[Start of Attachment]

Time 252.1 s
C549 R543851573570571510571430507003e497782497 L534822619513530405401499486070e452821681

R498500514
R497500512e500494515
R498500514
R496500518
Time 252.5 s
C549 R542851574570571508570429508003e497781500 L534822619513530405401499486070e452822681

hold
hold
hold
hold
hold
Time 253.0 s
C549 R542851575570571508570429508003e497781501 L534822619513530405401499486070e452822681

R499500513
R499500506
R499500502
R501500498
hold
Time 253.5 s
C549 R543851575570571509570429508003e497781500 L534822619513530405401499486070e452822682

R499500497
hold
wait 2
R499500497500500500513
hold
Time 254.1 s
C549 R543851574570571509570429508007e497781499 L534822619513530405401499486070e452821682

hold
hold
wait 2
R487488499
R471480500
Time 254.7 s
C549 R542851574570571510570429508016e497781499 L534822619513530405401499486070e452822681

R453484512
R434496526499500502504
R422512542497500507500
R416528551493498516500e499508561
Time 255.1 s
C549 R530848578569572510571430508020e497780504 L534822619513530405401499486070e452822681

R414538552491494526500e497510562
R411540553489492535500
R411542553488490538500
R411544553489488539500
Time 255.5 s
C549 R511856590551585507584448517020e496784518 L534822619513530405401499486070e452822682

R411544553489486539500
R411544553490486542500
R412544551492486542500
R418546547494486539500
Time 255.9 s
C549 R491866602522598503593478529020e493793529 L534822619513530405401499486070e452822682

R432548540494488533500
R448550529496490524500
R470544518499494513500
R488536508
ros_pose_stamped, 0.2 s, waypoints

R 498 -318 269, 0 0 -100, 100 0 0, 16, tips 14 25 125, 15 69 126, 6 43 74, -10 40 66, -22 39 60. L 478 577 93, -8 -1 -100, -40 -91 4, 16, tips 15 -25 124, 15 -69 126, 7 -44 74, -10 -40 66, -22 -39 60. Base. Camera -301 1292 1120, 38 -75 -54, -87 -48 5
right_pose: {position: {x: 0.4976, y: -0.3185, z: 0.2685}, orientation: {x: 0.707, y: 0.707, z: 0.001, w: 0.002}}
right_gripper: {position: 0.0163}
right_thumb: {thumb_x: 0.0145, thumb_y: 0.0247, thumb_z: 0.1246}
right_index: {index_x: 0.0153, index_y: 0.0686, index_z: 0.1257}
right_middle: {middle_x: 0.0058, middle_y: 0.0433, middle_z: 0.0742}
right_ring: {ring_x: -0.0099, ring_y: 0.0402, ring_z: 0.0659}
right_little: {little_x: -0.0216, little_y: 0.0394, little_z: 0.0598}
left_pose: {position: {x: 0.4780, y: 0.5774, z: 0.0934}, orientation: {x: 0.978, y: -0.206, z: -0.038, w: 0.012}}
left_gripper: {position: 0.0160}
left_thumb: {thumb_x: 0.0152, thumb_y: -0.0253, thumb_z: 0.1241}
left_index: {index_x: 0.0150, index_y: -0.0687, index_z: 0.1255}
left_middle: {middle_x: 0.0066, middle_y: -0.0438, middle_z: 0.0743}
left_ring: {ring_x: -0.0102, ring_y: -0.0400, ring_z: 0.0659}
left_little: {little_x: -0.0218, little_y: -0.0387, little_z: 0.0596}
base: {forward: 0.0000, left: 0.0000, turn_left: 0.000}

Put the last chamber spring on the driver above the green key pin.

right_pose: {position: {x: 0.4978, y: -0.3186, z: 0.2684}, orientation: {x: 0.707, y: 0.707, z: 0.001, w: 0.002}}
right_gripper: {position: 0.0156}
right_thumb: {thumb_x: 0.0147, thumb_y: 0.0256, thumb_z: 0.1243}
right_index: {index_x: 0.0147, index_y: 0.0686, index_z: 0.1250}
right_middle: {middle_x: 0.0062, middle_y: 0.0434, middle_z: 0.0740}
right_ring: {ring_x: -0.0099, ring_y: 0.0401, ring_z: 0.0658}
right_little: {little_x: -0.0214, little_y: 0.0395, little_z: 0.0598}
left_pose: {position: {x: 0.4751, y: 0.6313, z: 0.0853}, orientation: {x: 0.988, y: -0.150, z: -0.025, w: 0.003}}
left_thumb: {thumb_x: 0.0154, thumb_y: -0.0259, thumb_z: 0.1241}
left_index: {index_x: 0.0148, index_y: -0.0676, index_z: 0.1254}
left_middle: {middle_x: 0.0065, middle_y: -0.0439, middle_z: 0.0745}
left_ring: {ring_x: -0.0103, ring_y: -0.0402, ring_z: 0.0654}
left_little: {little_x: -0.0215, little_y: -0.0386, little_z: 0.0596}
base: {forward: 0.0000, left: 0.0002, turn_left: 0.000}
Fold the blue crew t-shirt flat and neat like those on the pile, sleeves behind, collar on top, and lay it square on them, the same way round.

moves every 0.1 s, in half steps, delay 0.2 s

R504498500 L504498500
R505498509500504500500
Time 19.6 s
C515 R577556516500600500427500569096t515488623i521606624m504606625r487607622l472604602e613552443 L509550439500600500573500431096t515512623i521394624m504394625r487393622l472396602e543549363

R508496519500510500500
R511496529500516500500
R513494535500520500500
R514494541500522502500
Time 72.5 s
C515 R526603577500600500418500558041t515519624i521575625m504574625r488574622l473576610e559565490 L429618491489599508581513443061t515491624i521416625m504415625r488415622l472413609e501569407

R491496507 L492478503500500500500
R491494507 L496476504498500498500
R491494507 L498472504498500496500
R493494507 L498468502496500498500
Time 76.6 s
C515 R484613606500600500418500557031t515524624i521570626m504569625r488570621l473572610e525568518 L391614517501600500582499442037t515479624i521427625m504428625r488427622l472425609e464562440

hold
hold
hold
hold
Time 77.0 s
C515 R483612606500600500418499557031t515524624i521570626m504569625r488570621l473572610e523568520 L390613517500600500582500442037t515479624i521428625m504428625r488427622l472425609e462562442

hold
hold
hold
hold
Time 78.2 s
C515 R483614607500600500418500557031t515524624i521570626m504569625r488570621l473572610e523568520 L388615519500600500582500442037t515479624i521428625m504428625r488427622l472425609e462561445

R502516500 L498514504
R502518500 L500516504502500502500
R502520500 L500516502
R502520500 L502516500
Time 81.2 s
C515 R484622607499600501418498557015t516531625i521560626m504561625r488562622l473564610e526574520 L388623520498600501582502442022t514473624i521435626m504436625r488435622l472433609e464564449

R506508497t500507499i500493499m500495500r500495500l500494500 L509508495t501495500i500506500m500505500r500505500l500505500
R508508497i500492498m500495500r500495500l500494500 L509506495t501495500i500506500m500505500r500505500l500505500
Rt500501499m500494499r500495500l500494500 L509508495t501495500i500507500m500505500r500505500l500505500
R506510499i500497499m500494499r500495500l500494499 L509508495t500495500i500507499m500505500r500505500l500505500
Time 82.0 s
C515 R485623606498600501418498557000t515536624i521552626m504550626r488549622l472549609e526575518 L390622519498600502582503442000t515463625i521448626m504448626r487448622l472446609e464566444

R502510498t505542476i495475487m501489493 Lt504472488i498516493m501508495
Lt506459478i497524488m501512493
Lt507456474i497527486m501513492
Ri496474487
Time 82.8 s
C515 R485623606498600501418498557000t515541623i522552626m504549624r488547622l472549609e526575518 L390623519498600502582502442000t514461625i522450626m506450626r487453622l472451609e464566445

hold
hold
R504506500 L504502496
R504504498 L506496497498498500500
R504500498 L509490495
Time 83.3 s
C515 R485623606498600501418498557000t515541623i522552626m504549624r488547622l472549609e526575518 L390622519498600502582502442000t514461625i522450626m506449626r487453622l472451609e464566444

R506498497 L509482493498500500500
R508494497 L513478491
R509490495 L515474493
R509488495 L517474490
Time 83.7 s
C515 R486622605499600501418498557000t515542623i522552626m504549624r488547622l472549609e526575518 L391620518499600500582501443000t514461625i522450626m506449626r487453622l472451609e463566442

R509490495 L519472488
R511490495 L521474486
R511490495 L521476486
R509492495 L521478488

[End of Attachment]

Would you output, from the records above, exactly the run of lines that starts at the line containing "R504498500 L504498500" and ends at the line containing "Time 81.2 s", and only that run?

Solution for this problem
R504498500 L504498500
R505498509500504500500
Time 19.6 s
C515 R577556516500600500427500569096t515488623i521606624m504606625r487607622l472604602e613552443 L509550439500600500573500431096t515512623i521394624m504394625r487393622l472396602e543549363

R508496519500510500500
R511496529500516500500
R513494535500520500500
R514494541500522502500
Time 72.5 s
C515 R526603577500600500418500558041t515519624i521575625m504574625r488574622l473576610e559565490 L429618491489599508581513443061t515491624i521416625m504415625r488415622l472413609e501569407

R491496507 L492478503500500500500
R491494507 L496476504498500498500
R491494507 L498472504498500496500
R493494507 L498468502496500498500
Time 76.6 s
C515 R484613606500600500418500557031t515524624i521570626m504569625r488570621l473572610e525568518 L391614517501600500582499442037t515479624i521427625m504428625r488427622l472425609e464562440

hold
hold
hold
hold
Time 77.0 s
C515 R483612606500600500418499557031t515524624i521570626m504569625r488570621l473572610e523568520 L390613517500600500582500442037t515479624i521428625m504428625r488427622l472425609e462562442

hold
hold
hold
hold
Time 78.2 s
C515 R483614607500600500418500557031t515524624i521570626m504569625r488570621l473572610e523568520 L388615519500600500582500442037t515479624i521428625m504428625r488427622l472425609e462561445

R502516500 L498514504
R502518500 L500516504502500502500
R502520500 L500516502
R502520500 L502516500
Time 81.2 s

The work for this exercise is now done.